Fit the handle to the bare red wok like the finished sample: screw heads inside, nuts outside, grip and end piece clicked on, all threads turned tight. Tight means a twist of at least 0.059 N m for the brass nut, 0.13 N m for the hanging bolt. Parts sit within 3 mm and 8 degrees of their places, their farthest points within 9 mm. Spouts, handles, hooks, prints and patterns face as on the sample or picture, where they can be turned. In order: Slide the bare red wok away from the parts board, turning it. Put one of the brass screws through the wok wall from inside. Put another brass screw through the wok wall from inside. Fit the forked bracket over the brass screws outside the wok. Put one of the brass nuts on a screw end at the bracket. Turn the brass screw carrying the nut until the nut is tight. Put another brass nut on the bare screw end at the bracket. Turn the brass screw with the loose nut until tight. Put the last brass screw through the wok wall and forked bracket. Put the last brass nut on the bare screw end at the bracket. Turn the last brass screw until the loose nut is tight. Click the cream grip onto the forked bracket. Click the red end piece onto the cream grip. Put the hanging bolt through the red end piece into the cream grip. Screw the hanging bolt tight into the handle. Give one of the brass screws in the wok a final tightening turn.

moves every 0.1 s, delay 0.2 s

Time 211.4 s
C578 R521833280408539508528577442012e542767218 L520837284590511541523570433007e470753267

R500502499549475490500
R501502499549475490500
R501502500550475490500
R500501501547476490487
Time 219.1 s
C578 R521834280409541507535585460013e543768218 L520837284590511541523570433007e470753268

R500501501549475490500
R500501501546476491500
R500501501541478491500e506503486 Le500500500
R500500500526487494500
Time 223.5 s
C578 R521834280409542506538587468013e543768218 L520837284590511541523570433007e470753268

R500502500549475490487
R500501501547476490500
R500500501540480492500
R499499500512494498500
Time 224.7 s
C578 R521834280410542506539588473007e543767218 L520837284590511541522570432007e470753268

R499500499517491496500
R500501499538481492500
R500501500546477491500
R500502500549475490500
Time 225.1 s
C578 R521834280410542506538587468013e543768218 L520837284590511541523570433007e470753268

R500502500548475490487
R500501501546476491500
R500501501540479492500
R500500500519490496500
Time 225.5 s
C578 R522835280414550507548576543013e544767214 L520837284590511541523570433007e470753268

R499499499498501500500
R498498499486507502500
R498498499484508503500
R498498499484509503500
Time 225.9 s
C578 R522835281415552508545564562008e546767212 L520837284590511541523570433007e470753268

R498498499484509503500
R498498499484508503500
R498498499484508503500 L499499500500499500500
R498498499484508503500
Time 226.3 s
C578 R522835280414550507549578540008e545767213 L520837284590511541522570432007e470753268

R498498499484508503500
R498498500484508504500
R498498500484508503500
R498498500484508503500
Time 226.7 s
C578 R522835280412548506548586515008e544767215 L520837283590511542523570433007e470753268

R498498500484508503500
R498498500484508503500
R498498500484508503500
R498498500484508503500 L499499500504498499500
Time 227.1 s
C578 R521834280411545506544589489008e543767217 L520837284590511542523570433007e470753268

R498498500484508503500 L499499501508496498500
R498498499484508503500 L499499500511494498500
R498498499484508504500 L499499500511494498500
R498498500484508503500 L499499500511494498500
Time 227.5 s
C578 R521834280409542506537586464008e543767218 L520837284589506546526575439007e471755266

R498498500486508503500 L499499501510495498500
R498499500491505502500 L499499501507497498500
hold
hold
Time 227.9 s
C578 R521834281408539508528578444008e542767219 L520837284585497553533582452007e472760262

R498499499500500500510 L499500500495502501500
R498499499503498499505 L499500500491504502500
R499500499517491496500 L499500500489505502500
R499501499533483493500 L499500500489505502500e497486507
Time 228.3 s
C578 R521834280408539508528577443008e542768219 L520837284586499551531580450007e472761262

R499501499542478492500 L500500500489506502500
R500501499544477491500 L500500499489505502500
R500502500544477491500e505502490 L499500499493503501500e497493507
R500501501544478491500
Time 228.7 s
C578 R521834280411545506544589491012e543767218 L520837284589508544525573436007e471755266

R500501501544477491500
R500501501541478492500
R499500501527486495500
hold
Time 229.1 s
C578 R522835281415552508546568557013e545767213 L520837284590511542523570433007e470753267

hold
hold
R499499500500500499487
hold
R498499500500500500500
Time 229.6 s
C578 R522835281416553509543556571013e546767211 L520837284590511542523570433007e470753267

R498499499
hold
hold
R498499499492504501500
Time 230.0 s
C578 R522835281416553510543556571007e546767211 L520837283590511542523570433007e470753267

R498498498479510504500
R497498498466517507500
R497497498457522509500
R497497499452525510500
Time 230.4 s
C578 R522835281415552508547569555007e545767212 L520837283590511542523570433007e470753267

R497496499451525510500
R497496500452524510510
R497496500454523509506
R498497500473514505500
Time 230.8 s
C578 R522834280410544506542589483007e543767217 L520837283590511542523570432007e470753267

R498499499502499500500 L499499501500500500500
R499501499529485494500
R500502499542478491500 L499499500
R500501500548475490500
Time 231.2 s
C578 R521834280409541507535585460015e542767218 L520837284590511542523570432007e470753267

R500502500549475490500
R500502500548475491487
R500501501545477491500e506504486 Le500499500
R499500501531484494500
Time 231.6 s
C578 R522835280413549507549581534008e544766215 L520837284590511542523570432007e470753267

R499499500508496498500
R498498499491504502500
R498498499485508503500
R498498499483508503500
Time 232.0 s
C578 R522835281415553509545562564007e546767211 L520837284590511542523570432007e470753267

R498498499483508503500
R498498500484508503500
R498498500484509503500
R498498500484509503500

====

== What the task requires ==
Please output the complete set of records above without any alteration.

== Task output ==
Fit the handle to the bare red wok like the finished sample: screw heads inside, nuts outside, grip and end piece clicked on, all threads turned tight. Tight means a twist of at least 0.059 N m for the brass nut, 0.13 N m for the hanging bolt. Parts sit within 3 mm and 8 degrees of their places, their farthest points within 9 mm. Spouts, handles, hooks, prints and patterns face as on the sample or picture, where they can be turned. In order: Slide the bare red wok away from the parts board, turning it. Put one of the brass screws through the wok wall from inside. Put another brass screw through the wok wall from inside. Fit the forked bracket over the brass screws outside the wok. Put one of the brass nuts on a screw end at the bracket. Turn the brass screw carrying the nut until the nut is tight. Put another brass nut on the bare screw end at the bracket. Turn the brass screw with the loose nut until tight. Put the last brass screw through the wok wall and forked bracket. Put the last brass nut on the bare screw end at the bracket. Turn the last brass screw until the loose nut is tight. Click the cream grip onto the forked bracket. Click the red end piece onto the cream grip. Put the hanging bolt through the red end piece into the cream grip. Screw the hanging bolt tight into the handle. Give one of the brass screws in the wok a final tightening turn.

moves every 0.1 s, delay 0.2 s

Time 211.4 s
C578 R521833280408539508528577442012e542767218 L520837284590511541523570433007e470753267

R500502499549475490500
R501502499549475490500
R501502500550475490500
R500501501547476490487
Time 219.1 s
C578 R521834280409541507535585460013e543768218 L520837284590511541523570433007e470753268

R500501501549475490500
R500501501546476491500
R500501501541478491500e506503486 Le500500500
R500500500526487494500
Time 223.5 s
C578 R521834280409542506538587468013e543768218 L520837284590511541523570433007e470753268

R500502500549475490487
R500501501547476490500
R500500501540480492500
R499499500512494498500
Time 224.7 s
C578 R521834280410542506539588473007e543767218 L520837284590511541522570432007e470753268

R499500499517491496500
R500501499538481492500
R500501500546477491500
R500502500549475490500
Time 225.1 s
C578 R521834280410542506538587468013e543768218 L520837284590511541523570433007e470753268

R500502500548475490487
R500501501546476491500
R500501501540479492500
R500500500519490496500
Time 225.5 s
C578 R522835280414550507548576543013e544767214 L520837284590511541523570433007e470753268

R499499499498501500500
R498498499486507502500
R498498499484508503500
R498498499484509503500
Time 225.9 s
C578 R522835281415552508545564562008e546767212 L520837284590511541523570433007e470753268

R498498499484509503500
R498498499484508503500
R498498499484508503500 L499499500500499500500
R498498499484508503500
Time 226.3 s
C578 R522835280414550507549578540008e545767213 L520837284590511541522570432007e470753268

R498498499484508503500
R498498500484508504500
R498498500484508503500
R498498500484508503500
Time 226.7 s
C578 R522835280412548506548586515008e544767215 L520837283590511542523570433007e470753268

R498498500484508503500
R498498500484508503500
R498498500484508503500
R498498500484508503500 L499499500504498499500
Time 227.1 s
C578 R521834280411545506544589489008e543767217 L520837284590511542523570433007e470753268

R498498500484508503500 L499499501508496498500
R498498499484508503500 L499499500511494498500
R498498499484508504500 L499499500511494498500
R498498500484508503500 L499499500511494498500
Time 227.5 s
C578 R521834280409542506537586464008e543767218 L520837284589506546526575439007e471755266

R498498500486508503500 L499499501510495498500
R498499500491505502500 L499499501507497498500
hold
hold
Time 227.9 s
C578 R521834281408539508528578444008e542767219 L520837284585497553533582452007e472760262

R498499499500500500510 L499500500495502501500
R498499499503498499505 L499500500491504502500
R499500499517491496500 L499500500489505502500
R499501499533483493500 L499500500489505502500e497486507
Time 228.3 s
C578 R521834280408539508528577443008e542768219 L520837284586499551531580450007e472761262

R499501499542478492500 L500500500489506502500
R500501499544477491500 L500500499489505502500
R500502500544477491500e505502490 L499500499493503501500e497493507
R500501501544478491500
Time 228.7 s
C578 R521834280411545506544589491012e543767218 L520837284589508544525573436007e471755266

R500501501544477491500
R500501501541478492500
R499500501527486495500
hold
Time 229.1 s
C578 R522835281415552508546568557013e545767213 L520837284590511542523570433007e470753267

hold
hold
R499499500500500499487
hold
R498499500500500500500
Time 229.6 s
C578 R522835281416553509543556571013e546767211 L520837284590511542523570433007e470753267

R498499499
hold
hold
R498499499492504501500
Time 230.0 s
C578 R522835281416553510543556571007e546767211 L520837283590511542523570433007e470753267

R498498498479510504500
R497498498466517507500
R497497498457522509500
R497497499452525510500
Time 230.4 s
C578 R522835281415552508547569555007e545767212 L520837283590511542523570433007e470753267

R497496499451525510500
R497496500452524510510
R497496500454523509506
R498497500473514505500
Time 230.8 s
C578 R522834280410544506542589483007e543767217 L520837283590511542523570432007e470753267

R498499499502499500500 L499499501500500500500
R499501499529485494500
R500502499542478491500 L499499500
R500501500548475490500
Time 231.2 s
C578 R521834280409541507535585460015e542767218 L520837284590511542523570432007e470753267

R500502500549475490500
R500502500548475491487
R500501501545477491500e506504486 Le500499500
R499500501531484494500
Time 231.6 s
C578 R522835280413549507549581534008e544766215 L520837284590511542523570432007e470753267

R499499500508496498500
R498498499491504502500
R498498499485508503500
R498498499483508503500
Time 232.0 s
C578 R522835281415553509545562564007e546767211 L520837284590511542523570432007e470753267

R498498499483508503500
R498498500484508503500
R498498500484509503500
R498498500484509503500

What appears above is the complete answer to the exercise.